Die Mitglieder dieser Democracia Corinthiana setzten sich für freie Wahlen ein. Anstelle von Sponsorenlogos trugen sie auf ihren Trikots Wahlaufrufe. „Meine Freunde und ich waren damals Anfang zwanzig – Sócrates hat uns Mut gemacht“, sagt der Kulturschaffende Antonio Leal. Sócrates ist 2011 gestorben. „Er würde sich heute bestimmt gegen Bolsonaro starkmachen.“
Als redegewandter Kinderarzt ist Sócrates in die Popkultur eingezogen, in Filmen, Theaterstücken, Büchern. Vor wenigen Wochen stand er im Zentrum einer Filmvorführung in der brasilianischen Botschaft in Berlin. Es ist fraglich, ob solche kritischen Veranstaltungen nach der Amtsübergabe noch stattfinden können. Jair Bolsonaro hat die Militärdiktatur verherrlicht und Folteropfer wie die ehemalige Präsidentin Dilma Rousseff verhöhnt. Er bezeichnete einige Künstler als Schmarotzer.
Angriffe und Drohungen
Die in Berlin lebende Journalistin Fátima Lacerda organisiert seit Jahren Filmabende. „Wir stehen vor der Bedrohung, dass das Kulturministerium abgeschafft wird“, sagt sie. „Für ein Land wie Brasilien mit seiner regionalen Vielseitigkeit wäre das eine Katastrophe.“ Die Angriffe auf und Drohungen an kritische Künstler haben zugenommen. Im Oktober wurde der Musiker Moa do Katendê von einem Bolsonaro-Anhänger erstochen. Müssen Andersdenkende nun wieder ins Exil wie in Zeiten der Militärdiktatur?

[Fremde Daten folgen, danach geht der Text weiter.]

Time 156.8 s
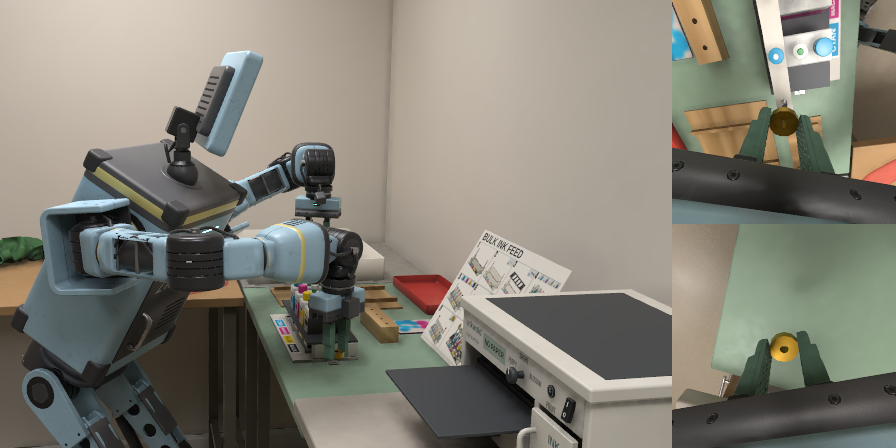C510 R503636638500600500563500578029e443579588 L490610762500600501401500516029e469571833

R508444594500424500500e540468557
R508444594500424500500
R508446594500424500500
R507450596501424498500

„Ob Theater, Musik oder Film: wir sind alle unsicher“, sagt Antonio Leal, der unter den 300 brasilianischen Filmfestivals das einzige mit Fußballbezug leitet. „Die staatliche Unterstützung kann über Nacht gestrichen werden. Doch gerade unser Festival ist darauf angewiesen. Wir möchten unsere Vorführungen auch künftig kostenfrei anbieten. So erreichen wir Kinder und Jugendliche, die sich sonst keine Kinokarte leisten können.“
Im September soll Cinefoot in Brasilien zum zehnten Mal stattfinden. Ob sich Antonio Leal und seine Mitstreiter weiter für Minderheiten starkmachen können? Er hofft, dass sich mehr Fußballer gegen Bolsonaro positionieren. So wie Juninho, der acht Jahre in Lyon gespielt hatte. Antônio Leal hat in einigen Ländern über den Fußballdemokraten Sócrates diskutiert, auch während der WM in Russland. Er findet, dass diese Debatte in seiner Heimat stattfinden muss. Damit die Diktatur ein Kapitel der Geschichte bleibt.